– Часовому запрещается… – по привычке начал цитировать Родион, но осекся и сплюнул. – А и правда, спой, братец! Только не очень громко.

Внезапно ему пришла в голову неплохая мысль: ведь Хильда знает, что он, Радомир, из словен. А как еще подать ей знак, что здесь, совсем рядом, есть словены?

Тужир подумал, глядя на веселое желтое пламя, да и затянул:

Ой, береза, береза-а-а,
Что стоишь ты, березонька?

Хорошая песня оказалась.

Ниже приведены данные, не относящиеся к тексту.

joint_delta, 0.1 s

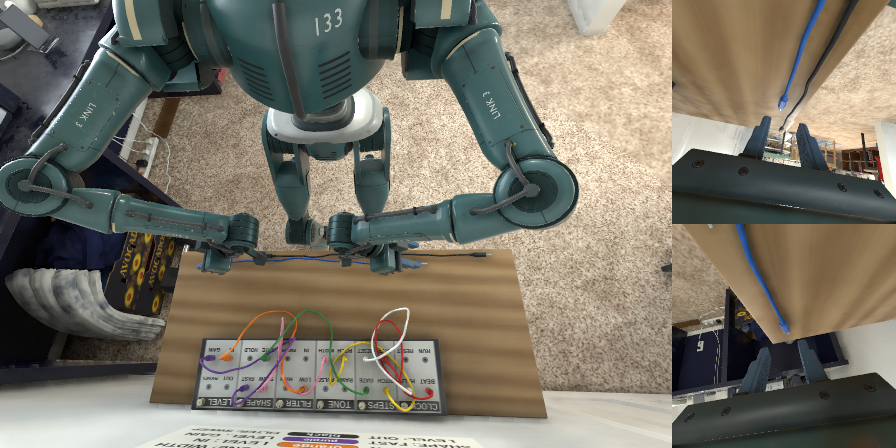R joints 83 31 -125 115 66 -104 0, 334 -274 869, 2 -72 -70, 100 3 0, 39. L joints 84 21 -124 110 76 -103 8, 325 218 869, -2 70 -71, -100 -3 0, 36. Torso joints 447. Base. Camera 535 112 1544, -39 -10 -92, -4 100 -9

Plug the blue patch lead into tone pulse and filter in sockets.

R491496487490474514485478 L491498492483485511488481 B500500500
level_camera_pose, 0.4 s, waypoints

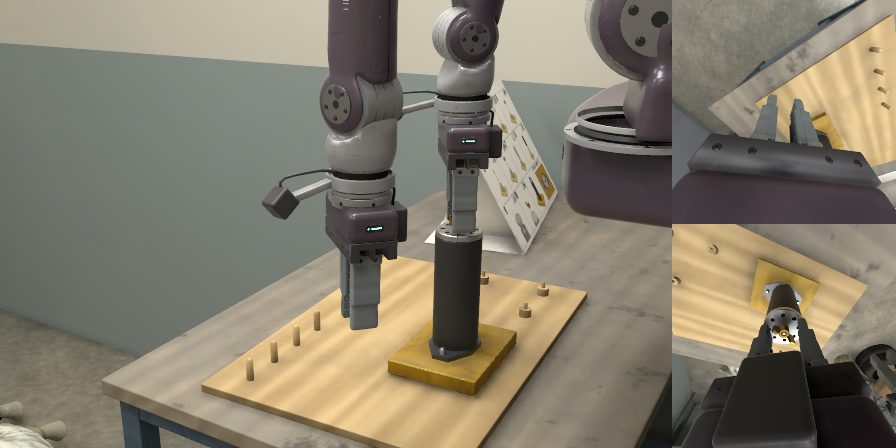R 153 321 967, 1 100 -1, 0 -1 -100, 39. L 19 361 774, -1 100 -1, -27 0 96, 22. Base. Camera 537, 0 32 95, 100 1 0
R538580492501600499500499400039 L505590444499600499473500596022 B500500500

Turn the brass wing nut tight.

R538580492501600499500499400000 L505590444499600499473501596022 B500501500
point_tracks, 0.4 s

Правда, Истр заснул, вытянувшись на лапнике, пока слушал, но Родиону понравилась.

– А ты, брат, почему с нами никогда не поешь? – спросил Тужир, с довольным видом выслушав похвалу. – Неужели ни одной песни не знаешь?

Родион чертыхнулся про себя: ишь ты, заметил!

– Давно хочу спросить: в твоем прежнем роду какие песни пели? – подбросив в костер хвороста, заинтересовался подросток. – Похожие на наши или нет?

– Да не так чтобы похожие, – ухмыльнулся Рад, вспомнив обычный репертуар товарищей-туристов. – Умел бы я петь, то исполнил бы что-нибудь.

– Ну, спой! Никто ведь не слышит, кроме меня, Истрище, вон, спит давно. А мне так любопытно!

– Отстань!

– Ты тихонечко! Я же спел, когда ты попросил! А тебе для брата родного и песенки жалко? Одни ведь мы теперь друг у друга остались на всем свете белом! – Тужир чуть слезу не пустил и даже поднял было рукав кожуха – утираться.

– Ладно, не реви! Уговорил.

Самому вдруг захотелось вспомнить свое недавнее прошлое. И запел Родион первое, что на ум взбрело: «Изгиб гитары желтой ты обнимаешь нежно…» Увы, после первого куплета слова кончились, пришлось перескочить на «Солнышко лесное», которое вскоре плавно перетекло в «Над Канадой небо сине, меж берез дожди косые…». А где березы, там и баобабы, поэтому закончилось все куплетом про жену французского посла, там где «баобабы-бабы-бабы» – эту последнюю песню особенно любил Валентиныч. Тужир, впрочем, оказался публикой благодарной, на путаницу не жаловался, а слушал да восхищался.

– Ой, какая веселенькая! Жаль, много слов непонятных. Да, совсем другие у вас песни, не наши. Ну, еще какую-нибудь!

– Да хватит петь, а то горло застудим. Иди-ка лучше спи, братец, скоро твой черед сторожить.

– Не хочу я спать. Спой еще, а?

– Нет, не он, – вдруг сказал совсем рядом чей-то чужой голос. – Пусть ты! Да, ты пусть петь еще. Про березу, как прежде.

Парни изумленно обернулись. Приоткрыв дверь, из хаты выглядывала круглолицая девчонка с косами – одна из готских пленниц.

– Ты хочешь, чтоб мы спели? – в изумлении переспросил Родион.

– Не ты! Он, – девчонка кивнула на Тужира. – Он лучше. А ты не умеешь.

– Вот видишь? – Молодой человек ткнул братца в бок. – Что я говорил? Публика тебя желает услышать. Исполни что-нибудь по заявке… как тебя зовут-то, краса?

– Эрмендрада… Зачем тебе мое имя?

Радомир усмехнулся: сначала ляпнет, потом подумает, зачем. Одно слово – девка.

– Красивое имя, но длинное! – заявил он. – У вас у всех такие? Попроще нет?

– Есть и короткие. Одна вот – Хильда.

– Хорошо хоть не Фредегонда!

– Фредегонда дома осталась. – Девушка вдруг вздохнула с такой грустью, что Родиону стало ее жалко.

Вороша угли в костре, он тихонько двинул локтем Тужира:

– Ну, что ты там – уснул? Давай уж пой, видишь, девушки просят.

Тужир покладисто затянул про березу с самого начала. Слушательниц прибавилось – еще чье-то лицо белело в полутьме за плечом Эрмендрады. Дверь не закрывали, хотя наверняка снаружи тянуло холодом. А Родион втайне ликовал: Хильда здесь, рядом!

Береза высокая…
Ой, береза-березонька…

– выводил Тужир, звонко, но негромко и душевно. И впрямь талант у парня – не хочешь, а заслушаешься. Но главное – Хильда… Может, позвать ее? Теперь-то девчонки не станут жаловаться, сами ведь вышли.